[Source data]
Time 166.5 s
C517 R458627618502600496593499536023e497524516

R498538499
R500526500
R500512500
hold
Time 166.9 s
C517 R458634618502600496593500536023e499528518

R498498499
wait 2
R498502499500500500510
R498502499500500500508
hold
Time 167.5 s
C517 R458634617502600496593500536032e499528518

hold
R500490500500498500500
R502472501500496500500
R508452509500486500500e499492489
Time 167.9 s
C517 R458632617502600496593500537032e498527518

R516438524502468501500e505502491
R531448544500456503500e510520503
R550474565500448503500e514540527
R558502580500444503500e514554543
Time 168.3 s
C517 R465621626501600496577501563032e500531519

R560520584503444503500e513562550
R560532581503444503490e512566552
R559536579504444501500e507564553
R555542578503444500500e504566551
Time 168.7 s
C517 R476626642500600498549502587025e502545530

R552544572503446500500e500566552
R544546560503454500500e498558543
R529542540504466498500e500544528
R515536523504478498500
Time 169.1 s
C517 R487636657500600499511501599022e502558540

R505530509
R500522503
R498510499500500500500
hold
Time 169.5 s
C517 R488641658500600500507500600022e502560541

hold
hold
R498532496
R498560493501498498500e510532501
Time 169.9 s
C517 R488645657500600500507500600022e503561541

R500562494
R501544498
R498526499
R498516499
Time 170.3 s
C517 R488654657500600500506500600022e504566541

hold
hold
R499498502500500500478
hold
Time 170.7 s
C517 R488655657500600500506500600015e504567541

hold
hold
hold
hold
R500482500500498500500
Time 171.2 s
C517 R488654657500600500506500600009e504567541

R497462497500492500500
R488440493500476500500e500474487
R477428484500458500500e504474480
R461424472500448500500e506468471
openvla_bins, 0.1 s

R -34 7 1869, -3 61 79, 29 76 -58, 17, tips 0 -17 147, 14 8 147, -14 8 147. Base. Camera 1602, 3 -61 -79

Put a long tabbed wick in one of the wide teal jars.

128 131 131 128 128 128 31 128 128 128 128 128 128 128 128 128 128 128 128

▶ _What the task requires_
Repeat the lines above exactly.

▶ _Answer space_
Time 166.5 s
C517 R458627618502600496593499536023e497524516

R498538499
R500526500
R500512500
hold
Time 166.9 s
C517 R458634618502600496593500536023e499528518

R498498499
wait 2
R498502499500500500510
R498502499500500500508
hold
Time 167.5 s
C517 R458634617502600496593500536032e499528518

hold
R500490500500498500500
R502472501500496500500
R508452509500486500500e499492489
Time 167.9 s
C517 R458632617502600496593500537032e498527518

R516438524502468501500e505502491
R531448544500456503500e510520503
R550474565500448503500e514540527
R558502580500444503500e514554543
Time 168.3 s
C517 R465621626501600496577501563032e500531519

R560520584503444503500e513562550
R560532581503444503490e512566552
R559536579504444501500e507564553
R555542578503444500500e504566551
Time 168.7 s
C517 R476626642500600498549502587025e502545530

R552544572503446500500e500566552
R544546560503454500500e498558543
R529542540504466498500e500544528
R515536523504478498500
Time 169.1 s
C517 R487636657500600499511501599022e502558540

R505530509
R500522503
R498510499500500500500
hold
Time 169.5 s
C517 R488641658500600500507500600022e502560541

hold
hold
R498532496
R498560493501498498500e510532501
Time 169.9 s
C517 R488645657500600500507500600022e503561541

R500562494
R501544498
R498526499
R498516499
Time 170.3 s
C517 R488654657500600500506500600022e504566541

hold
hold
R499498502500500500478
hold
Time 170.7 s
C517 R488655657500600500506500600015e504567541

hold
hold
hold
hold
R500482500500498500500
Time 171.2 s
C517 R488654657500600500506500600009e504567541

R497462497500492500500
R488440493500476500500e500474487
R477428484500458500500e504474480
R461424472500448500500e506468471
openvla_bins, 0.1 s

R -34 7 1869, -3 61 79, 29 76 -58, 17, tips 0 -17 147, 14 8 147, -14 8 147. Base. Camera 1602, 3 -61 -79

Put a long tabbed wick in one of the wide teal jars.

128 131 131 128 128 128 31 128 128 128 128 128 128 128 128 128 128 128 128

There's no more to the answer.